─animaTane─ドレミ

ミカエルは黙ってそれを聞き、辺りの風向きが強く荒くなる。そしてまるで泣いているかのように唐突に雨が降り始めた。


その雨は風を含み、荒々しくなる。


みゃあの頭部を優しく撫で、ミカエルは雨に濡れ、その表情に途方もない悲しみと絶望を見せた。


風は更に荒々しくなり、首都を包む豪雨となった。


みゃあ。


僕達は決して正しくはない生活を送っていた。

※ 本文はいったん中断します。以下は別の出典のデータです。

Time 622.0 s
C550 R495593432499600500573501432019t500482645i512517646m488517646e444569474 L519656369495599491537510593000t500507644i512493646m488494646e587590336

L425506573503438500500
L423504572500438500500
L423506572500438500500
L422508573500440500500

けど、命ってそんな簡単な理由で奪えるほど軽いものなの?


僕はみゃあといられて嬉しかった。


ママは結局、帰って来なかったけど、代わりにみゃあが僕の傍にいてくれた。


僕にとって、みゃあの命は重いんだ。


間違えを犯したからと言って、軽々しく奪える命じゃない。


誰にだっているはずだよ。


みゃあはもう動かない。鳴き声を上げない。僕にすり寄り頬を舐めない。


雨粒が辺りを打ち付ける中で、濡れたミカエルの身体が風を纏い出す。すると雨粒を全て弾いた。


みゃあによく舐められた右頬に赤色の輪の紋様が浮かび上がる。


そして、悲しみと絶望をはらんだ豪雨は首都で一日中続いた。